The different effects of four adenosine receptors in liver fibrosis
Background: The adenosine-adenosine receptor pathway plays a significant role in immune regulation and inflammation. There are four known adenosine receptors: A1R, A2AR, A2BR, and A3R. Interestingly, these receptors exhibit varying and even opposing functions in the progression of certain diseases. This study aims to explore the specific roles of A1R, A2AR, A2BR, and A3R activation in the development of liver fibrosis.
Methods: Liver fibrosis was induced in C57BL/6 mice through intraperitoneal injections of CCl4. To activate the respective adenosine receptors, the agonists CCPA, CGS21680, BAY 60-6583, and namodenoson were used for A1R, A2AR, A2BR, and A3R, respectively. Liver function was assessed by measuring alanine aminotransferase (ALT) and aspartate aminotransferase (AST) levels. Pathological liver damage was examined using hematoxylin and eosin (H&E) staining, while Masson and Sirius Red staining were utilized to evaluate collagen deposition. The proliferation and migration capabilities of hepatic stellate cells (HSCs) were assessed using CCK8 and scratch assays.

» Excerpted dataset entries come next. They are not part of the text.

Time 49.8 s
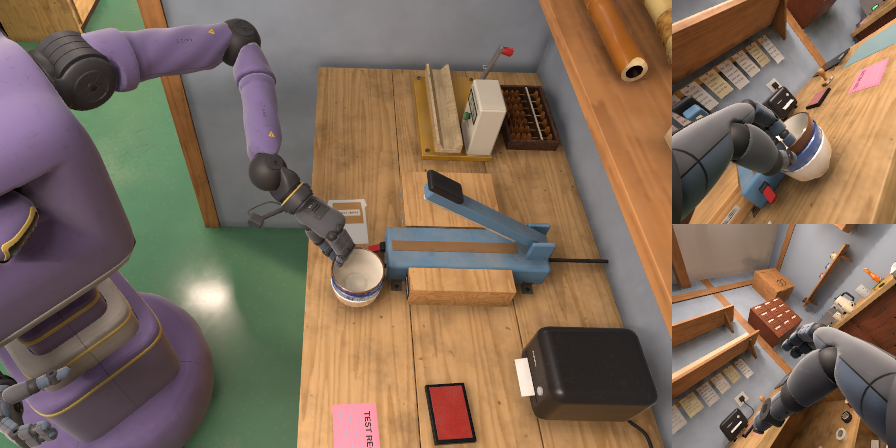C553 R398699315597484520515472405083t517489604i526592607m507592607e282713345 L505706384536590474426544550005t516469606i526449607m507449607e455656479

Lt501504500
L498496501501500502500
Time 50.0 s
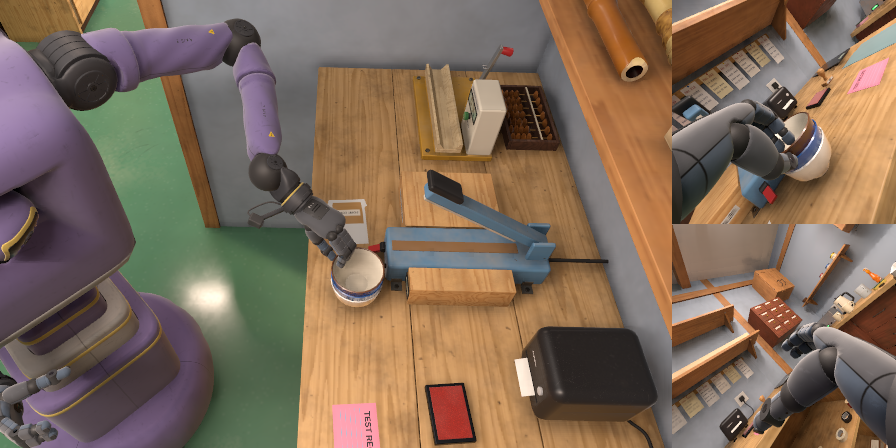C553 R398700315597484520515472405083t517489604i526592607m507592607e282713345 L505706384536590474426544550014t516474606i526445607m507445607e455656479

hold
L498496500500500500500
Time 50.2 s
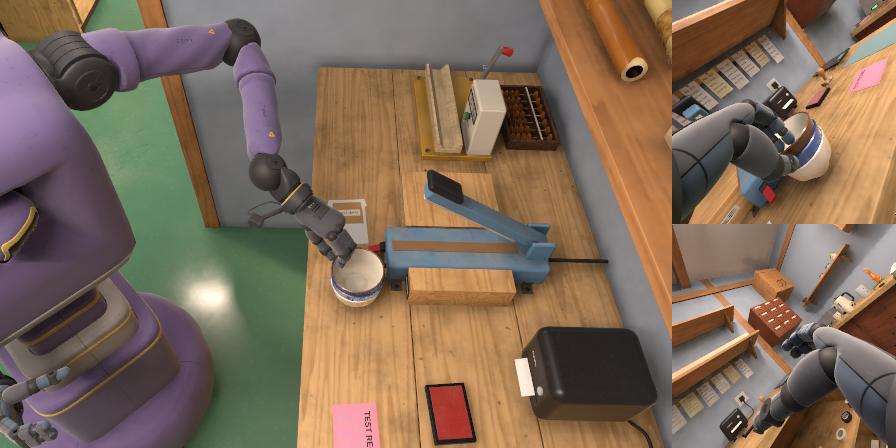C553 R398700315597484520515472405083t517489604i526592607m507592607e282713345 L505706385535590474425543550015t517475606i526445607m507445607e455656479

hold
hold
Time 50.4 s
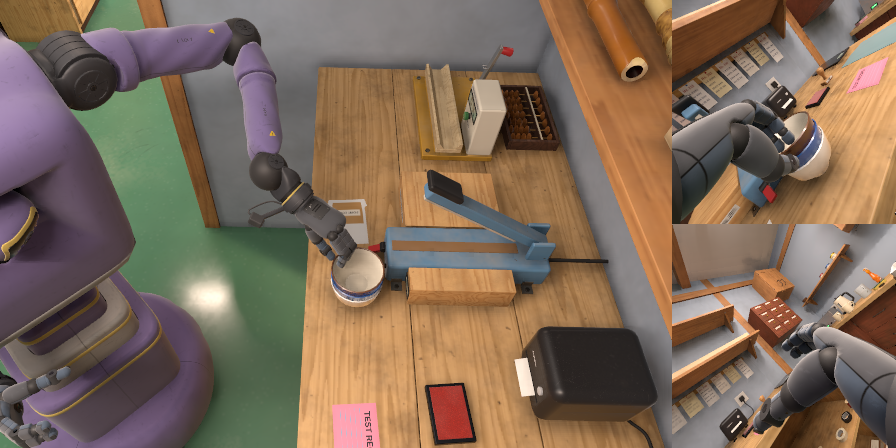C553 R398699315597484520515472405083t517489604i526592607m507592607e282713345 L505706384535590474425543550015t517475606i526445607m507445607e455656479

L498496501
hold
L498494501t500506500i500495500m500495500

Results: In mouse models of liver fibrosis, activation of A1R and A2AR was found to exacerbate liver fibrosis, as evidenced by elevated ALT and AST levels, more severe liver tissue damage, and increased collagen deposition. In contrast, activation of A2BR and A3R led to a reduction in liver fibrosis. Additionally, A1R and A2AR agonists enhanced the proliferation and migration of the hepatic stellate cell line LX2, while A2BR and A3R agonists inhibited these processes. Consistently, treatment with A1R and A2AR agonists resulted in increased expression of α-SMA and Col1α1 in LX2 cells, whereas A2BR and A3R agonists suppressed their expression. Furthermore, 5′-N-ethyl-carboxamidoadenosine (NECA), a stable adenosine analog, was found to alleviate liver fibrosis and inhibit LX2 cell activity, proliferation, and migration.
Conclusion: This study highlights the distinct roles of A1R, A2AR, A2BR, and A3R in the progression of liver fibrosis through their regulatory effects on hepatic stellate cell activity and proliferation.